(Bloomberg) – Luckin Coffee Inc. President Charles Zhengyao Lu was kicked out by shareholders of the scandal-ridden Chinese company just days after surviving an effort by some directors to strip him of control, Chinese website 163. com reported, citing unidentified sources.
Three other board directors, including Sean Shao, were also removed at an extraordinary shareholders meeting in Beijing on Sunday, according to the report, and Ying Zeng and Jie Yang will be added as independent board directors.
A company representative did not immediately respond to a request for comment.
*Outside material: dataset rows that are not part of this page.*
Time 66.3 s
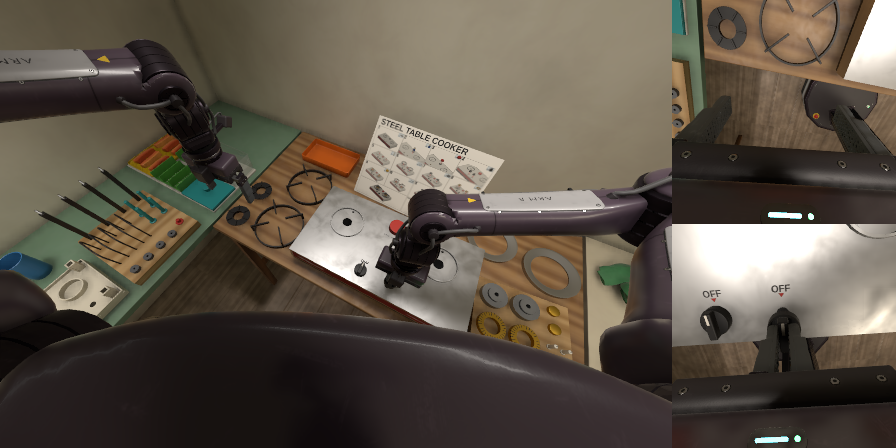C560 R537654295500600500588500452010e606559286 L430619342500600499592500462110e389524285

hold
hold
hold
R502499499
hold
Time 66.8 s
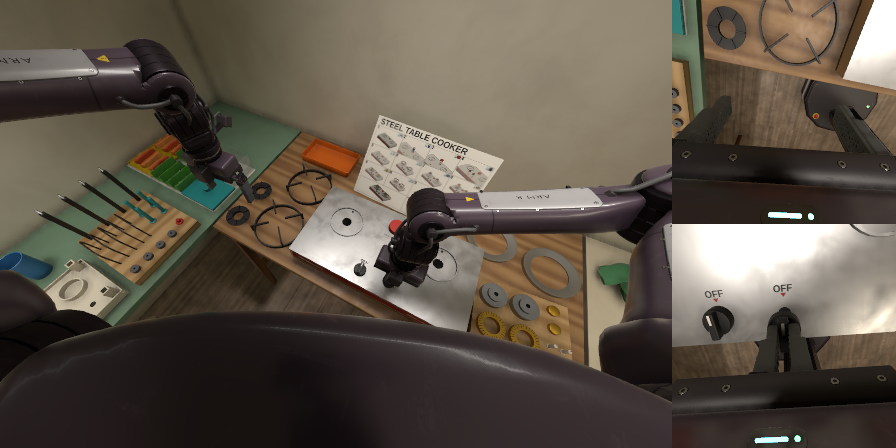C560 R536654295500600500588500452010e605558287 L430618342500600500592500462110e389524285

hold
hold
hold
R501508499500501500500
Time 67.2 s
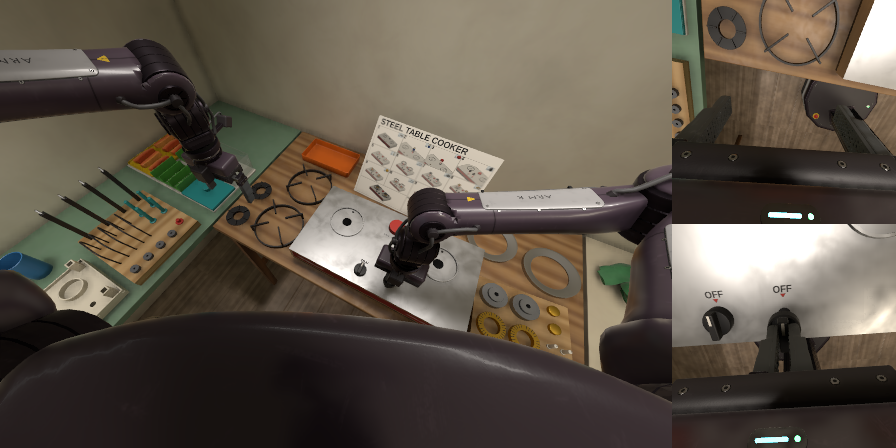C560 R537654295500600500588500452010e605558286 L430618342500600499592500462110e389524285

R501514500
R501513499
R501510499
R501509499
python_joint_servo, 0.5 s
The removal of Lu is the culminating step in a major top management restructuring since the manufactured transactions dating back to April 2019 came to light earlier this year. The coffee chain already fired its CEO and COOs, among other employees, in May when it was investigated by Chinese and US regulators.
The result of the vote ended with a temporary postponement for Lu, who remained president after a proposal to remove him from the startup he founded was not approved by the required two-thirds of directors at a special meeting on Thursday. In accordance with Luckin’s Bylaws, a director may be removed by shareholders or other directors on the board.
Luckin’s executive reorganization is an unusual case in China, where it is rare for a private company to expel a founder and president, who is considered the soul of the company. Lu and others were eliminated in an attempt to distance the company from the financial scandal and allow it to continue operating more normally.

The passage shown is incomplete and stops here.